This new understanding could lead to potential advances in pain therapy, the researchers said. Moreover, the scientists envision that their method may be potentially useful in studying the activation mechanism of other drugs and proteins.
"Because our ability to sense temperature is closely linked to our ability to sense pain, it is not surprising that the misregulation of temperature-activated ion channels can result in chronic pain syndromes," said Ardem Patapoutian, associate professor at Scripps Research and member of GNF, who directed the research. "In fact, some of these ion channels are considered targets to treat chronic inflammatory and neuropathic pain indications. Understanding how small molecules such as menthol affect the function of these proteins could be crucial in designing future drugs that can either activate or block them."
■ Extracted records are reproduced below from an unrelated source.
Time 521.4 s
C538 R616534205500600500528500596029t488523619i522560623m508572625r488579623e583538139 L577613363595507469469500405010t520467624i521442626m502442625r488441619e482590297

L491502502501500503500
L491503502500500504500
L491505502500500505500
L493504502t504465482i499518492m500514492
The study was released in an advanced online version by the journal Nature Neuroscience.
Utilizing a novel mutagenesis and high-throughput screening approach, the study assayed 14,000 TRPM8 mutants to find mutants that were not enhanced by menthol but were otherwise functioning normally. The scientists' analysis pinpointed a potential interaction site for menthol, as well as a site that translates binding information to ion channel activity.
Ion channels are proteins found in the cell membrane that can form a tunnel or channel that allows specific ions to move across the membrane. When activated, the channel opens, allowing an influx of calcium ions into the axon, an electrical signal that alerts the neuron, which relays the message to the brain.